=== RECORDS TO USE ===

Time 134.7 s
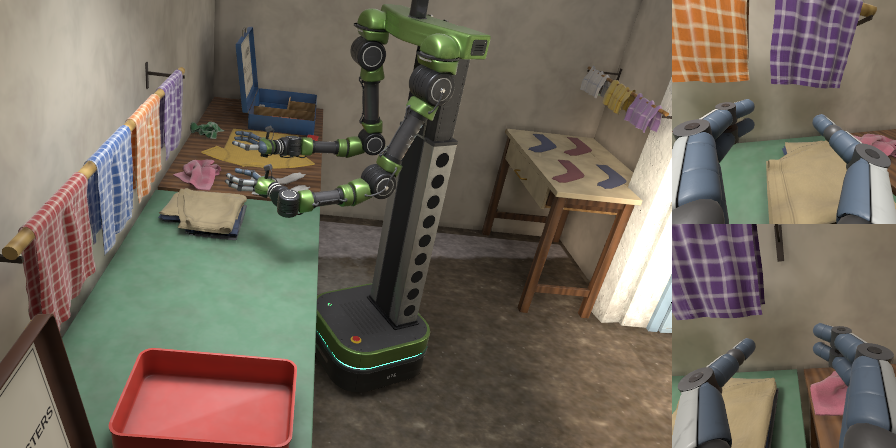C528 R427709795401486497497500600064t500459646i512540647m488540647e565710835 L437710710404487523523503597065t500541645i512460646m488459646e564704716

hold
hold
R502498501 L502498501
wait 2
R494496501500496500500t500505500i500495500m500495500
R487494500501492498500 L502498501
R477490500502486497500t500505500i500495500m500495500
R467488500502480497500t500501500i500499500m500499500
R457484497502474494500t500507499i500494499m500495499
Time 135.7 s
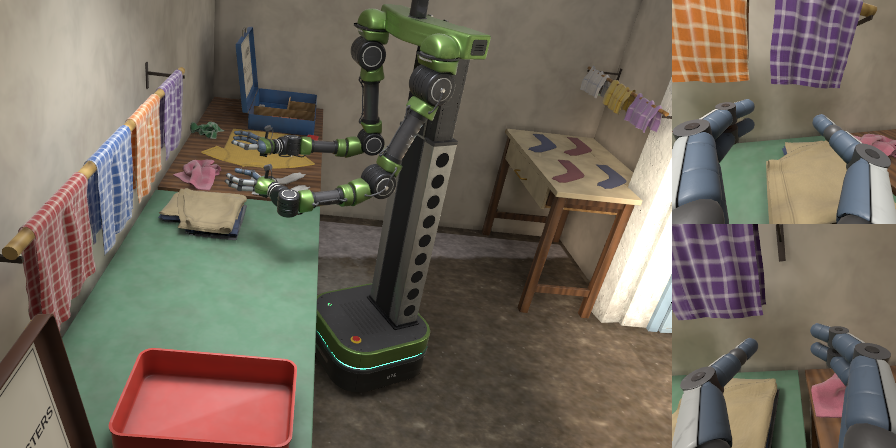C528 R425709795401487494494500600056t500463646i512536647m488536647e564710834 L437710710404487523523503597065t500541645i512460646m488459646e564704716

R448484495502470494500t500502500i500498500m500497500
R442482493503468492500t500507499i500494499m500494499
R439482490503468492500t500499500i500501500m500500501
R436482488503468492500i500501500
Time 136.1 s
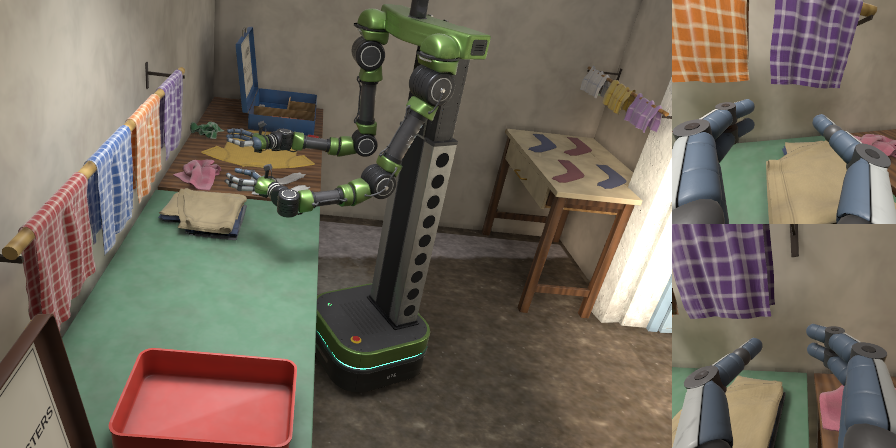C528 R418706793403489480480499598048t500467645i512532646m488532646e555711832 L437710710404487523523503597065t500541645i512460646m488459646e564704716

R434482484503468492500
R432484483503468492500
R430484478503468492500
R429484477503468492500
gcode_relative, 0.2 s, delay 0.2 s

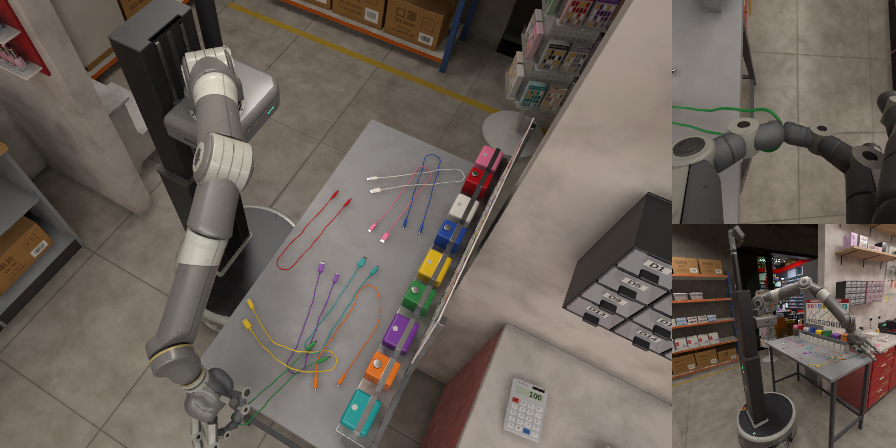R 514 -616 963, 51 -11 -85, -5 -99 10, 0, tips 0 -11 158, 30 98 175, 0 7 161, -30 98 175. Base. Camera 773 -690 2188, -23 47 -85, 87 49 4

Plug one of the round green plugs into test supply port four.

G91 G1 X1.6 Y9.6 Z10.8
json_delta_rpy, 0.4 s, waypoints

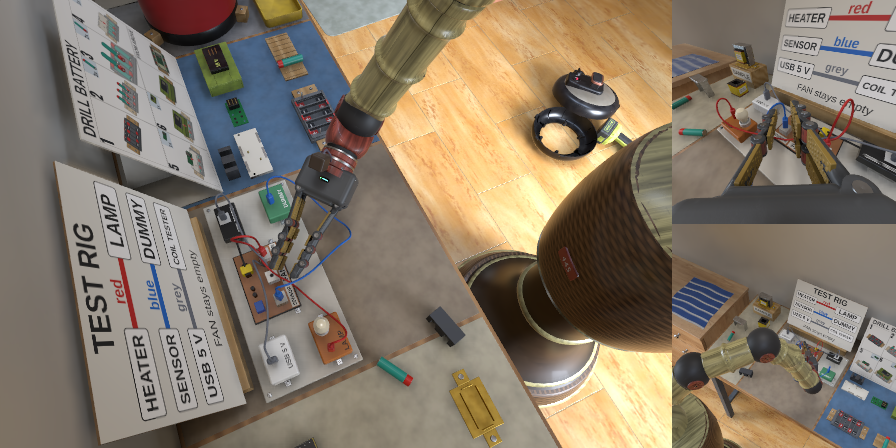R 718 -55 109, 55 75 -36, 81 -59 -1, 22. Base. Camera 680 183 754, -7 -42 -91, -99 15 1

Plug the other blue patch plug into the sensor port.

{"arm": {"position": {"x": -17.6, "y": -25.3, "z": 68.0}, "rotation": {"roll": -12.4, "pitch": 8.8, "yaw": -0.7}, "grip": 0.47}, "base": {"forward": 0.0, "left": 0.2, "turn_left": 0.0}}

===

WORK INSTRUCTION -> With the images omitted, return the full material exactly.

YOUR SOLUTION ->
Time 134.7 s
C528 R427709795401486497497500600064t500459646i512540647m488540647e565710835 L437710710404487523523503597065t500541645i512460646m488459646e564704716

hold
hold
R502498501 L502498501
wait 2
R494496501500496500500t500505500i500495500m500495500
R487494500501492498500 L502498501
R477490500502486497500t500505500i500495500m500495500
R467488500502480497500t500501500i500499500m500499500
R457484497502474494500t500507499i500494499m500495499
Time 135.7 s
C528 R425709795401487494494500600056t500463646i512536647m488536647e564710834 L437710710404487523523503597065t500541645i512460646m488459646e564704716

R448484495502470494500t500502500i500498500m500497500
R442482493503468492500t500507499i500494499m500494499
R439482490503468492500t500499500i500501500m500500501
R436482488503468492500i500501500
Time 136.1 s
C528 R418706793403489480480499598048t500467645i512532646m488532646e555711832 L437710710404487523523503597065t500541645i512460646m488459646e564704716

R434482484503468492500
R432484483503468492500
R430484478503468492500
R429484477503468492500
gcode_relative, 0.2 s, delay 0.2 s

R 514 -616 963, 51 -11 -85, -5 -99 10, 0, tips 0 -11 158, 30 98 175, 0 7 161, -30 98 175. Base. Camera 773 -690 2188, -23 47 -85, 87 49 4

Plug one of the round green plugs into test supply port four.

G91 G1 X1.6 Y9.6 Z10.8
json_delta_rpy, 0.4 s, waypoints

R 718 -55 109, 55 75 -36, 81 -59 -1, 22. Base. Camera 680 183 754, -7 -42 -91, -99 15 1

Plug the other blue patch plug into the sensor port.

{"arm": {"position": {"x": -17.6, "y": -25.3, "z": 68.0}, "rotation": {"roll": -12.4, "pitch": 8.8, "yaw": -0.7}, "grip": 0.47}, "base": {"forward": 0.0, "left": 0.2, "turn_left": 0.0}}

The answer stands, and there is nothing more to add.